I promise not to pull it out too often, but hope you'll forgive me an occasional lapse.

Anyhoo, here are the 10 things I learnt this week.

1. I should use 'learnt' instead of 'learned' after '10 things', even if it doesn't look quite right.

2. I really, really dislike it when writers steal the work of other writers. Yes, creativity comes with many shades of grey, but word-for-word repeating of someone else's work is simply copyright infringement.

3. Speaking of shades of grey (and questionable 'inspiration' for that matter), I probably won't be reading 50 Shades of Grey. I asked the question about whether it's worth my while on my Facebook page and the answer turned out to be pretty much black and white. If you want to read really good erotica, try Anais Nin. Really. I can promise that you'll learn a few things...

4. A holiday at home can be very busy. We've hardly left the front door but there's been a positive stream of people coming in so we've had no shortage of entertainment.

5. Pruning roses can be hard work. And prickly. And bring to mind all manner of pruning/editing metaphors, most of which are best left behind in the garden.

6. No-one is more fun to hang with than your own family. Nuclear. Extended. It's all good.

7. Apparently, 67 per cent of couples are less satisfied in their marriages after the birth of their first child.

8.  Bloggers are never going to agree on the correct way to make money from blogging. Which probably means that there is no correct way. There is just the way that might work for you, if that's what you want. As for the writers vs authors vs journalists vs bloggers debate... well, I learnt that it makes my eyes glaze over.

9.  Old school friends, even the ones you don't see for 12 months between drinks, are the best value. There is nothing like talking to people who knew you before you even knew who you were to bring on the belly laughs.
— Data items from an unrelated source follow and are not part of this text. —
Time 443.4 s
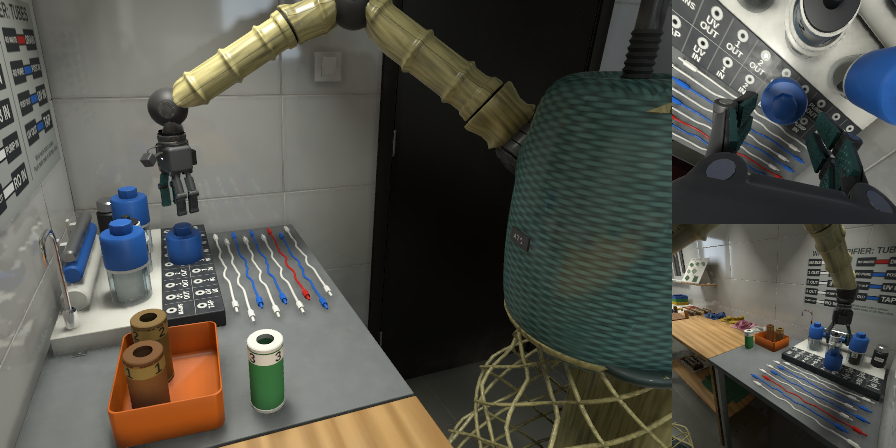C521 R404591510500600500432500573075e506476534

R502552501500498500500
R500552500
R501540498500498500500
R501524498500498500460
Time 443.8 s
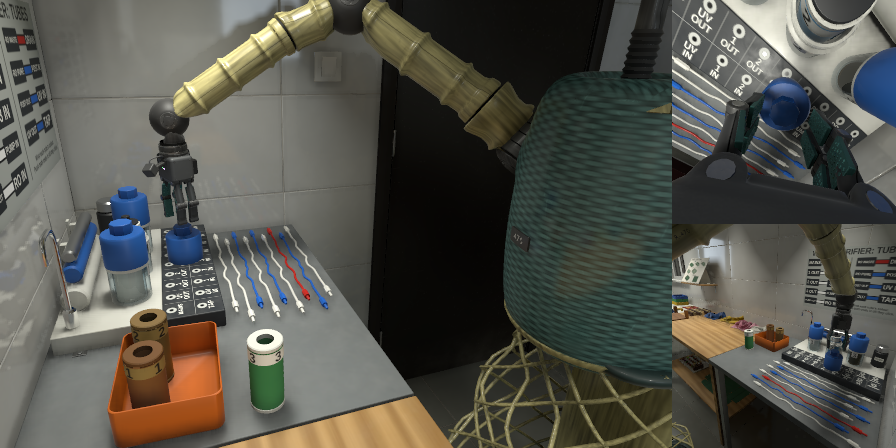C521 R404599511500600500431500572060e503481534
10. I smile as I type. If I'm writing something that makes me happy, or writing to someone I really like, I find myself smiling. It must look completely bizarre to anyone who's watching. Fortunately, not too many people are watching.
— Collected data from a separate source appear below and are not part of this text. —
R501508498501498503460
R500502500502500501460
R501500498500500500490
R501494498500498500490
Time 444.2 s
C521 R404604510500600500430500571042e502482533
What did you learn in the last seven days?

Wednesday, July 4, 2012

To the moon... and back.

Mr8 has informed me that he is going to the moon. Not anytime soon, you understand. But one day.  He has it all planned. He will go to uni, he will become an astronaut, he will walk where Neil Armstrong first walked (conspiracy theories aside).

The boy who will not go to the school canteen by himself is going to the moon.
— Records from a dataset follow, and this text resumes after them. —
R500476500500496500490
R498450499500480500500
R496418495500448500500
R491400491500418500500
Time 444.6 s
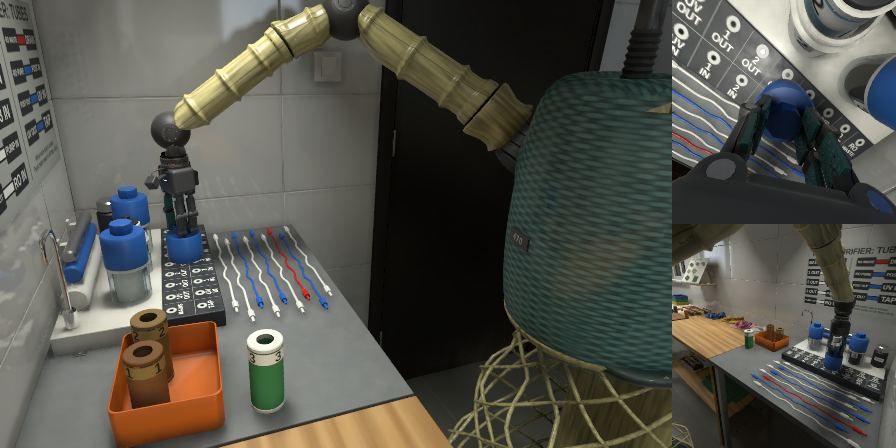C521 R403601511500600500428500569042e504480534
"Won't you miss me?" I ask, looking for a few last drops of the Mum worship that he had in spades right up until about six months ago.

"Sure," he says, flicking his Margaret Pomeranz fringe out of his eyes (note to self: haircuts need to be scheduled more often than every school holidays). "But we can Skype."

Of course.

"Or," he adds, coming over for a quick hug allowing me to get a little hair ruffle in, "I'll send you a postcard."

Having a blast. Wish you were here.

So what exactly would you write on a postcard from the moon?

[Image: from here]

Tuesday, July 3, 2012

So... here we are. Let the hard work begin

The Old Girl is starting to feel like home. I'm no longer going to the wrong drawer in the kitchen to find the tongs. I'm turning right instead of left to find the bathroom. I've unearthed the bandaids. Life is good.

The Builder and I have begun work on the outside. The Old Girl comes with a substantial bit of garden (see the last of the roses, left) and we realised pretty early (that is, day one) that if we didn't go in hard we'd need machetes to find our way to the front gate come summer. So I spent two hours last Friday pruning the front garden. And four hours last Saturday pruning the back garden.

So. Many. Roses.

As I attacked with my secateurs, dodging thorns and trying to work out if I was doing it right, at all, I found myself remembering this post about our one rose bush at the Fibro. About how stressed I was about making the cuts, worried I'd kill the whole bush with one wrong prune. And this post about how incredibly thrilled I was when it all started growing back.

Putting in the hard work now, laying the garden bare, will be worth all the effort when the growing season is upon us.

I can't wait for summer. This garden is going to go off.